Home  »  Company  »  Sturdy Industries  »  Quotes  »  Accounting Policy
Enter the first few characters of Company and click 'Go'

Accounting Policies of Sturdy Industries Ltd. Company

Mar 31, 2015

1.i Basis of Preparation of Financial Statements

The financial statements are prepared and presented under the historical cost convention on accrual basis of accounting in accordance with the generally accepted accounting principles in India ("GAAP"), applicable Accounting Standards issued by The Institute of Chartered Accountants of India and under the historical cost convention, on accrual basis.

1.ii Revenue Recognition :

Revenue is being recognized in accordance with the Guidance Note on Accrual Basis of Accounting issued by The Institute of Chartered Accountants of India. Accordingly, wherever there are uncertainties in the realization of income same is not accounted for till such time the uncertainty is resolved.

l.iii Treatment of Expenses :

All expenses are accounted for on accrual basis.

l.iv Fixed Assets:

Fixed Assets are stated at historical cost, less depreciation. Costs of fixed assets include taxes, duties, freight and other expense incidental and related there to the construction, acquisition, and installation of respective assets.

l.v Inventories :

a. Stock of raw material and consumables are carried at cost (computed on first-in-first-out

basis) or Net Realizable Value, whichever is lower.

b. Stock of work-in-progress is value at cost upto the level of processed and includes cost of material consumed, labour and manufacturing overhead. However, there was no stock- in-progress at end the financial year.

c. Finished goods are value at cost of manufacturing (computed on first-in-first-out basis) or net realizable value, whichever is lower.

l.vi Depreciation / Amortization :

Depreciation on fixed assets has been provided on WDV method on prorata basis over the useful life prescribed in schedule II to the Companies Act, 2013 after considering salvage value of five percent of original cost. The Company has considered useful life of assets same as prescribed under the Companies Act, 2013.

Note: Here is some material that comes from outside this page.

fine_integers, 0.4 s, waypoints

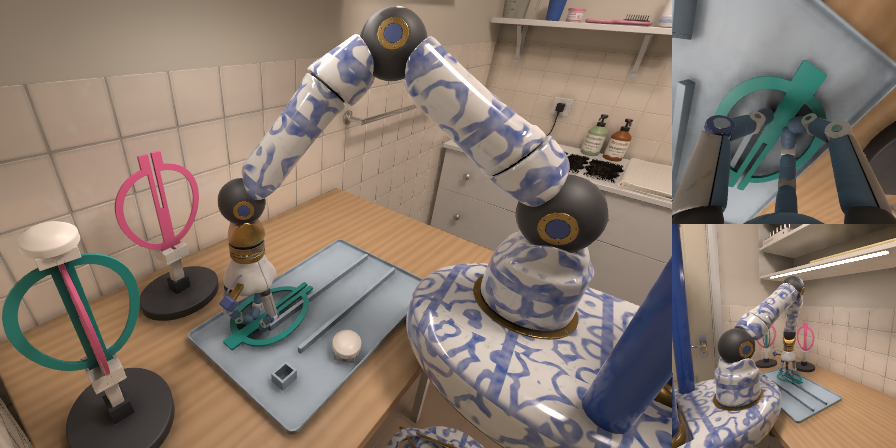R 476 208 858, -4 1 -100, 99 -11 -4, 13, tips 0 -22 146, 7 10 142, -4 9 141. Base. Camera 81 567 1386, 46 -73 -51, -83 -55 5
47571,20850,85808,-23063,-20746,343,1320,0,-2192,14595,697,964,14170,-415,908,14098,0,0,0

Depreciation upto 31.03.2014 was provided on SLM method on prorate basis at the rates prescribed in schedule XIV to the Companies Act, 1956.

Due to transition from schedule XIV to schedule II, depreciation on assets existing as on 31.03.2014, has been provided in such a way so that assets should be depreciated after considering salvage value of five percent of original cost of the assets over a useful life of assets as prescribed under schedule II of the companies Act, 2013.

Assets of which useful life has already been expired but depreciation charged till previous financial year was less than 95% of original cost of the assets, difference of 95% of Original Cost and depreciation charged till last year, has been charged to profit and loss account as depreciation.

Assets on which depreciation has already been charged above of 95% of Original Cost of the assets till previous financial year and written down value of the assets is less than 5% of Original Cost, salvage value has been considered remaining WDV as on first day of current financial year.

1.vii Taxes on Income :

a. Since the company has incurred cash losses during the Financial Year. No provision for Income tax has been made.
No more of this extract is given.